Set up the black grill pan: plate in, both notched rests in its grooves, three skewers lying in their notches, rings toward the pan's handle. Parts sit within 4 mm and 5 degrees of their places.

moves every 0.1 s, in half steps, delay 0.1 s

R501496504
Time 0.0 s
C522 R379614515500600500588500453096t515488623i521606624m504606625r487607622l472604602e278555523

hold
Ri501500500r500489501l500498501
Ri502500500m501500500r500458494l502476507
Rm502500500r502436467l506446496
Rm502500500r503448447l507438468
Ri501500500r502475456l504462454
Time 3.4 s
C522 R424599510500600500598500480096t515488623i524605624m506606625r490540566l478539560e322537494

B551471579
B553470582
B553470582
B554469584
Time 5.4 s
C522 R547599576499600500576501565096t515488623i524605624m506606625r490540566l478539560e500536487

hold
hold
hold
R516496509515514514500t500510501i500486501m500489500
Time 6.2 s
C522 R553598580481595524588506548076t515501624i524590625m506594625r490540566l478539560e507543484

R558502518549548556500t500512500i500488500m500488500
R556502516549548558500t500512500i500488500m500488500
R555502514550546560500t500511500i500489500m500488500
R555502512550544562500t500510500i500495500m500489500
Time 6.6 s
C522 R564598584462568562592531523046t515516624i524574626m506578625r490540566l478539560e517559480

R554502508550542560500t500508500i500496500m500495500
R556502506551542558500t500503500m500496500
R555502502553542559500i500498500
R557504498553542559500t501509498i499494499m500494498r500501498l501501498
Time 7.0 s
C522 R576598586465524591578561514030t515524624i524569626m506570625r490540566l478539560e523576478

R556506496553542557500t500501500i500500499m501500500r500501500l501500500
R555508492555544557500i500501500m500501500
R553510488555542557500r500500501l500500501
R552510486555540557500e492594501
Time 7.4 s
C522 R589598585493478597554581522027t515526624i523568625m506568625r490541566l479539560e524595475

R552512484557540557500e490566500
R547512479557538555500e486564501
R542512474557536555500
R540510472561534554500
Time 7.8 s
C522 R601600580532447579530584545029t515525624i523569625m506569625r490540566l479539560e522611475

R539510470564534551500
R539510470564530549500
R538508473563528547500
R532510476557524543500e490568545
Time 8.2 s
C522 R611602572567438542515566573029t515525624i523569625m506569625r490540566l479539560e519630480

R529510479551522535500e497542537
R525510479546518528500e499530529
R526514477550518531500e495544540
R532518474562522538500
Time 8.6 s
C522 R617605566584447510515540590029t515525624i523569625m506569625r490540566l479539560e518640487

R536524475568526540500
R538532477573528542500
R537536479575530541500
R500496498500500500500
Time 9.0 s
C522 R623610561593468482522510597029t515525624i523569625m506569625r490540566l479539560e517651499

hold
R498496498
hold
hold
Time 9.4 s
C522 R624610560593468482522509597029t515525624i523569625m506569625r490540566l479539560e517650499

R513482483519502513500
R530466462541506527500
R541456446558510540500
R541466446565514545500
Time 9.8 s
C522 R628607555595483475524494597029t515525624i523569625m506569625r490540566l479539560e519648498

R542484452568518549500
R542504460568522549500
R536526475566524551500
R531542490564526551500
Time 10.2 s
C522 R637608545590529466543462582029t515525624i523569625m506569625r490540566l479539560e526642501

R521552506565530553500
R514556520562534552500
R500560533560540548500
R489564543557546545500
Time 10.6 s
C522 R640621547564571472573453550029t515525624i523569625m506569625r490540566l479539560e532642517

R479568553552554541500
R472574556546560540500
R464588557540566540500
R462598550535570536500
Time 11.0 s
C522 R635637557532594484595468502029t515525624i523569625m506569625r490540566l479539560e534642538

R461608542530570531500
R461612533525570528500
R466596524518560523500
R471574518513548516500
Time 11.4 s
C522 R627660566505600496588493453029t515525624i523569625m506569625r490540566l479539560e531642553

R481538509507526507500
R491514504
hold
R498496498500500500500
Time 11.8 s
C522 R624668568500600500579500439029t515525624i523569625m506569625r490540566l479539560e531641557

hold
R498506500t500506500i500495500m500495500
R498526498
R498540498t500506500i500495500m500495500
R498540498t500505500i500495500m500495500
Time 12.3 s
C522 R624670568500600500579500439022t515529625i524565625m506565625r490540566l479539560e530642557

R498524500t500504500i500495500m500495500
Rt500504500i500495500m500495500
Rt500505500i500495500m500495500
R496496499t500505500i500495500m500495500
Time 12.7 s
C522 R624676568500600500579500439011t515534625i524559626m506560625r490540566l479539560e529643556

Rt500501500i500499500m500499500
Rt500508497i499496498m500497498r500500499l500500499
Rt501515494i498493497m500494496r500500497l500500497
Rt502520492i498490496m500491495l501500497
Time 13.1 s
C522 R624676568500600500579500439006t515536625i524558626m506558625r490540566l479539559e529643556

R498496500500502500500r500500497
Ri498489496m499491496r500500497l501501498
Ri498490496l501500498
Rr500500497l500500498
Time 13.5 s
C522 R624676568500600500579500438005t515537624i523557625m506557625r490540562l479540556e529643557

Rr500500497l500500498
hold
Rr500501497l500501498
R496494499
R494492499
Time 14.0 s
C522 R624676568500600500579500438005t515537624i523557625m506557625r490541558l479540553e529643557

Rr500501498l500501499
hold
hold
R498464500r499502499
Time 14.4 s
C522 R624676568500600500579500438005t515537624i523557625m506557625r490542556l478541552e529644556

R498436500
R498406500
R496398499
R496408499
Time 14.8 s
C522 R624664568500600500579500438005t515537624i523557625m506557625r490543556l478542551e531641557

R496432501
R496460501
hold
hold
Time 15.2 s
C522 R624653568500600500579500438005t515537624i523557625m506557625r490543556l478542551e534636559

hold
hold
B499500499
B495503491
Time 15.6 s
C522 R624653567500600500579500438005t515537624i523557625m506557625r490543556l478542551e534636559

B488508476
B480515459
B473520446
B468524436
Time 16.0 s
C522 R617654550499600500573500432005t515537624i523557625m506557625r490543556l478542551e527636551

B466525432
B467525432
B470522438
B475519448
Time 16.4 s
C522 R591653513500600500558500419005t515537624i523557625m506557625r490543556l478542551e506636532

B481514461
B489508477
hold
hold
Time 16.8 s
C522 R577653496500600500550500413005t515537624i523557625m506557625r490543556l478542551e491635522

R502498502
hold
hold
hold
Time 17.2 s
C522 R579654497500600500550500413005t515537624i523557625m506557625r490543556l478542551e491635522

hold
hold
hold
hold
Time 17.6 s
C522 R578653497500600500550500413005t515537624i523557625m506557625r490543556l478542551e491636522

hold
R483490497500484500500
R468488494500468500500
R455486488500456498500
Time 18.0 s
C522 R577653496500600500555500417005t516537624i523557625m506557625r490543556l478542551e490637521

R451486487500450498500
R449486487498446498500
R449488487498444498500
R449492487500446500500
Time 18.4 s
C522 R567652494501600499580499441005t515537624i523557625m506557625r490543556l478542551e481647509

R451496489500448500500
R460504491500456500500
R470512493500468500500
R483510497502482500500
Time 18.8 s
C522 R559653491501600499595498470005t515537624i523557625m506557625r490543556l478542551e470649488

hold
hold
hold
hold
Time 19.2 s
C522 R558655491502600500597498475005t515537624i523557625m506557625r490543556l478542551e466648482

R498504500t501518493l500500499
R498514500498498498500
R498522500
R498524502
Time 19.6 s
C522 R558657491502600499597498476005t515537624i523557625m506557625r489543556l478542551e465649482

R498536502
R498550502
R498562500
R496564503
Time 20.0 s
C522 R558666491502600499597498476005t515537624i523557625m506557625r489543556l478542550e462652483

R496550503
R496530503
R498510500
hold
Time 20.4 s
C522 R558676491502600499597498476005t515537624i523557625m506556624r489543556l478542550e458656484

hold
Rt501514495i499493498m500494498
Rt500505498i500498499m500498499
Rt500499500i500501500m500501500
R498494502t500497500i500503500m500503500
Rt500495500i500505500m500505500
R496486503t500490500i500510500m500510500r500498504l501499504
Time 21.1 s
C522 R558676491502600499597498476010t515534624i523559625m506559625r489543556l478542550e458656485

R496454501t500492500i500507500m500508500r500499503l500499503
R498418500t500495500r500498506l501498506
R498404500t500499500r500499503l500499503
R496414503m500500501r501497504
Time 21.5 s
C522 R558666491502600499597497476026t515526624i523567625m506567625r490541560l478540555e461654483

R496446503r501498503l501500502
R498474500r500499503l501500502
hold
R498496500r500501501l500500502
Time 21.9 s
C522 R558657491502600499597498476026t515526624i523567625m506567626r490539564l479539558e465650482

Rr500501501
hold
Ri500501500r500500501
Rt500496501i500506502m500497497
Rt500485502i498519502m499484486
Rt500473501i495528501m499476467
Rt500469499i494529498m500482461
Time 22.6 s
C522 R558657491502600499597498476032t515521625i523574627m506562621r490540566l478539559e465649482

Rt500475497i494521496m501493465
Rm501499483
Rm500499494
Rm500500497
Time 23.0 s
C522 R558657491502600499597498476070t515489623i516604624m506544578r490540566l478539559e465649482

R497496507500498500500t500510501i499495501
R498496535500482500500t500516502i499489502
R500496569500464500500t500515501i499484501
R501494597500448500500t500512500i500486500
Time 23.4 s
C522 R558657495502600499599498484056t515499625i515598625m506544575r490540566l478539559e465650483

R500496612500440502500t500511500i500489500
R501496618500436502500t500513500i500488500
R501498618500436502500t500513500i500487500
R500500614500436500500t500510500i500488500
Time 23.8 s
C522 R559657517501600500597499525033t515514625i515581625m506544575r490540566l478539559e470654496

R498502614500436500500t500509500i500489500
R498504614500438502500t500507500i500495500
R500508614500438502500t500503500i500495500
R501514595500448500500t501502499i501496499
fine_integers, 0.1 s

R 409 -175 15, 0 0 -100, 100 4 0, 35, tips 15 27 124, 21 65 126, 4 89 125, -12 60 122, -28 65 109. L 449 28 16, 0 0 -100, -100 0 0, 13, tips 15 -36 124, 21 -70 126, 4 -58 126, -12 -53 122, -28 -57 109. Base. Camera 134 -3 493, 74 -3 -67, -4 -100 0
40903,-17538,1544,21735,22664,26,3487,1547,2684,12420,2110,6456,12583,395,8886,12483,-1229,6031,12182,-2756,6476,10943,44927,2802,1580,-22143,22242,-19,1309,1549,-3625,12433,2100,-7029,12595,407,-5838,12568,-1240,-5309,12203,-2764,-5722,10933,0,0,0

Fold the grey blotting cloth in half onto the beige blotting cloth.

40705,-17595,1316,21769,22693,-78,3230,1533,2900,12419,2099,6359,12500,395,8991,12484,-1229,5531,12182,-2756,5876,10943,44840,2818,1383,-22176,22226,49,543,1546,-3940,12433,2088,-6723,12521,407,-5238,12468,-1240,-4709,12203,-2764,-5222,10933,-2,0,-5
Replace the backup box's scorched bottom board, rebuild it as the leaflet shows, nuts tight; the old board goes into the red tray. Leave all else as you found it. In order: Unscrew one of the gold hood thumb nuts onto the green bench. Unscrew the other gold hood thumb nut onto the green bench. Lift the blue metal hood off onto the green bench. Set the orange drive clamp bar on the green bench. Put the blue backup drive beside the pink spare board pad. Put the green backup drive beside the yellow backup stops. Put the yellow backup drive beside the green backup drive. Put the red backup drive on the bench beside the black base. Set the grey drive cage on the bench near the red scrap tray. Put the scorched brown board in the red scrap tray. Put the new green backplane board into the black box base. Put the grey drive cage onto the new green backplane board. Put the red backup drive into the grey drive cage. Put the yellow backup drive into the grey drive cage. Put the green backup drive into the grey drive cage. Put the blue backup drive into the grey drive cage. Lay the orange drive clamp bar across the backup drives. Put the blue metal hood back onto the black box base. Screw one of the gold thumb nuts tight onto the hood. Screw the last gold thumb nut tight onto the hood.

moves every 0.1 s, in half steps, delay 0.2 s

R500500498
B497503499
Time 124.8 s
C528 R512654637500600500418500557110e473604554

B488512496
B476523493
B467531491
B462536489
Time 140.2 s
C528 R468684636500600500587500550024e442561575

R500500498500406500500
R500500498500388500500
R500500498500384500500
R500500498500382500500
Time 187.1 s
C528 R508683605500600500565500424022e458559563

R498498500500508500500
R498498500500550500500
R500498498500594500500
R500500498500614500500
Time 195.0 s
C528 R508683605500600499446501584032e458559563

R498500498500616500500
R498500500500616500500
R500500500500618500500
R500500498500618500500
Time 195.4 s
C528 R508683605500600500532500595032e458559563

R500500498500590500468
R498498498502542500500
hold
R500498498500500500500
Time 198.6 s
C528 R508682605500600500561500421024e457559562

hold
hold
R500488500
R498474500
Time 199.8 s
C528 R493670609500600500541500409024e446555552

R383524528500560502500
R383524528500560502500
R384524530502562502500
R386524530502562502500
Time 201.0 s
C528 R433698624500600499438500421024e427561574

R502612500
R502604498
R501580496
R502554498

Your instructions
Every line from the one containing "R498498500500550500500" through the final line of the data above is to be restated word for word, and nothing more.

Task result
R498498500500550500500
R500498498500594500500
R500500498500614500500
Time 195.0 s
C528 R508683605500600499446501584032e458559563

R498500498500616500500
R498500500500616500500
R500500500500618500500
R500500498500618500500
Time 195.4 s
C528 R508683605500600500532500595032e458559563

R500500498500590500468
R498498498502542500500
hold
R500498498500500500500
Time 198.6 s
C528 R508682605500600500561500421024e457559562

hold
hold
R500488500
R498474500
Time 199.8 s
C528 R493670609500600500541500409024e446555552

R383524528500560502500
R383524528500560502500
R384524530502562502500
R386524530502562502500
Time 201.0 s
C528 R433698624500600499438500421024e427561574

R502612500
R502604498
R501580496
R502554498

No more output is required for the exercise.